Vivons-nous donc dans un « paradis pour trous du cul », comme le soutient Augstein ? La formule est certes bien polémique, mais elle risque de cacher une réalité autrement plus complexe. Si les révélations des Paradise Papers visent un peu tout le monde : politiciens (comme le membre du cabinet Trump Wilbur Ross), têtes couronnées, banques et entreprises, une chose saute aux yeux : ce sont souvent des personnes ou entités qui cherchent la proximité du pouvoir politique. On peut être sûr par exemple qu’un Bernard Arnault a le 06 du président Macron, tout comme son pote Pierre Gattaz. Et les hommes et femmes politiques aiment aussi bien s’entourer de ces personnes et sont généralement fiers s’ils peuvent attirer l’une ou l’autre entreprise dans leur pays. Bien sûr qu’ils et elles veilleront aussi à ce que les riches et les productifs soient accueillis dans les meilleures conditions et que ces petits arrangements – qui coûtent des milliards à la société dans son ensemble – ne soient pas trop mis en avant.
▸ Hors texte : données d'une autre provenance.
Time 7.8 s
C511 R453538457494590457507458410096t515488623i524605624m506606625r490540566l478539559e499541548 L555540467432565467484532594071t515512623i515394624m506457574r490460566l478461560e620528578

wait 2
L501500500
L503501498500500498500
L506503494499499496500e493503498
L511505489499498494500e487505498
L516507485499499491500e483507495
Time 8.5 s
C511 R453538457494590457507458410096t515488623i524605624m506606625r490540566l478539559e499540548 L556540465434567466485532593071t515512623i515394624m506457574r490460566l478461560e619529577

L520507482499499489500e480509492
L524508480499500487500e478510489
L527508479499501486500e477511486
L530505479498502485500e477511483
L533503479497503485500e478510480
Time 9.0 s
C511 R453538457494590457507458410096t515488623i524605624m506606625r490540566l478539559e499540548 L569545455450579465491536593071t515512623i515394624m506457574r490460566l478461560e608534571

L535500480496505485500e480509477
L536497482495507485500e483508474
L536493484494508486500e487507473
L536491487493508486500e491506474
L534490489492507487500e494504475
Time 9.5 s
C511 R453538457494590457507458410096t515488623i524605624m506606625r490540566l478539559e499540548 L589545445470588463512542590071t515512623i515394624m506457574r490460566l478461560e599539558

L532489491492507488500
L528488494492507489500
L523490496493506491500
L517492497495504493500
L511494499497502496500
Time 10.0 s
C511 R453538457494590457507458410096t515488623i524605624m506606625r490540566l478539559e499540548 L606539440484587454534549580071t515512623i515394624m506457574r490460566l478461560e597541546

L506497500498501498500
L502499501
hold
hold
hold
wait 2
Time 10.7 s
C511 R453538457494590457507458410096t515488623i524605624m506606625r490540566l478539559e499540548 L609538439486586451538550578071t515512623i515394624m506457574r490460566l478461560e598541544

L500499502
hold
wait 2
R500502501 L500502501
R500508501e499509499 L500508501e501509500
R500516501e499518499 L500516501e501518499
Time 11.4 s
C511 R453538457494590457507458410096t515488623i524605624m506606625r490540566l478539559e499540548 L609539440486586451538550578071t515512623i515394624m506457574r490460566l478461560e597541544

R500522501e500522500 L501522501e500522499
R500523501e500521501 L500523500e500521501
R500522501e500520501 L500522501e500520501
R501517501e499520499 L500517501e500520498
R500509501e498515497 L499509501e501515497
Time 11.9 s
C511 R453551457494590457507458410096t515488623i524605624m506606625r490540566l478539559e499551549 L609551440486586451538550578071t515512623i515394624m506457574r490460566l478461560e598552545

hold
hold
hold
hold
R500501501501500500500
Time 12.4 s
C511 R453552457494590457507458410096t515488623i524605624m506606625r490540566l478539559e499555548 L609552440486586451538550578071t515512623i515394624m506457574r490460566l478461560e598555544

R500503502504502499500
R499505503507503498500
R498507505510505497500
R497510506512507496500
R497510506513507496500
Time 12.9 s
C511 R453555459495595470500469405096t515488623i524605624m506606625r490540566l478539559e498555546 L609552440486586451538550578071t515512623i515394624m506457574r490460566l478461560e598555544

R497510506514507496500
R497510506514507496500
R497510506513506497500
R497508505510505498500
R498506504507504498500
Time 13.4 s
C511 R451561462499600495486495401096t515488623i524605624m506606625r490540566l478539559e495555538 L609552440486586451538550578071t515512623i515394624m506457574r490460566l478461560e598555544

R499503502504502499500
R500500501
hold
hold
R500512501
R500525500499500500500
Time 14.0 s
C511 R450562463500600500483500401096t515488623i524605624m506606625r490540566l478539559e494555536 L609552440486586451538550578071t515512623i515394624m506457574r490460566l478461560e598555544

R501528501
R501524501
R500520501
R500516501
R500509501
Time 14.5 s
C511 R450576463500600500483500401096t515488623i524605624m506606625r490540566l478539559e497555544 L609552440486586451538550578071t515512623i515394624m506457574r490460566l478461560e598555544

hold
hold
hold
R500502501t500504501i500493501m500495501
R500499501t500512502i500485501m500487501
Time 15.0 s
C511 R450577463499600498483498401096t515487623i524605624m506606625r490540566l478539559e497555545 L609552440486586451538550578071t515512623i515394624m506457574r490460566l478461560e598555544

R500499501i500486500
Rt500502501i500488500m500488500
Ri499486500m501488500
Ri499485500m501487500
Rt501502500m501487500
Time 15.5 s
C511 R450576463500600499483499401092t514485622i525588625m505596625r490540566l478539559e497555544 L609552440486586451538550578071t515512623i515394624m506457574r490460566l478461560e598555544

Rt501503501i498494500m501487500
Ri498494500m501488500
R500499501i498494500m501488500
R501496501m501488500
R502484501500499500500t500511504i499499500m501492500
Une classe politique qui s’entoure si volontairement avec le monde des « rich and famous » est naturellement peu encline à changer les lois fiscales qui permettent à ses alliés d’« optimiser » leurs impôts. Encore une fois : l’optimisation fiscale n’est pas illégale, mais le fait qu’elle ne soit accessible qu’aux nantis devrait au moins faire douter de sa raison d’être.

L’optimisation fiscale n’est pas illégale, mais n’est accessible qu’aux nantis – d’où un doute sur sa raison d’être.

Mais la machine à faire disparaître toute velléité de changement, ne serait-ce qu’une once de cette énorme machinerie à soustraire de l’argent au public, est déjà en marche. Comme on pouvait le lire dans le Wort jeudi dernier, où Georges Bock du cabinet d’audit KPMG, un des Big Four, a fait savoir que « les Paradise Papers ne reflètent pas la situation actuelle ». Certes, des efforts pour taxer d’une façon un peu plus équilibrée sont en cours, comme le programme BEPS de l’OCDE, ou la directive sur les bénéficiaires économiques qui provoque un si grand malaise du côté de la place financière luxembourgeoise.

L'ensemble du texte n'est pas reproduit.